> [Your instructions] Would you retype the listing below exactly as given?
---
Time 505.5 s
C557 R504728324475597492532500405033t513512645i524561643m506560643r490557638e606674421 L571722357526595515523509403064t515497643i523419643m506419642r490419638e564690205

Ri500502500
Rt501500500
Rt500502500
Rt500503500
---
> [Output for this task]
Time 505.5 s
C557 R504728324475597492532500405033t513512645i524561643m506560643r490557638e606674421 L571722357526595515523509403064t515497643i523419643m506419642r490419638e564690205

Ri500502500
Rt501500500
Rt500502500
Rt500503500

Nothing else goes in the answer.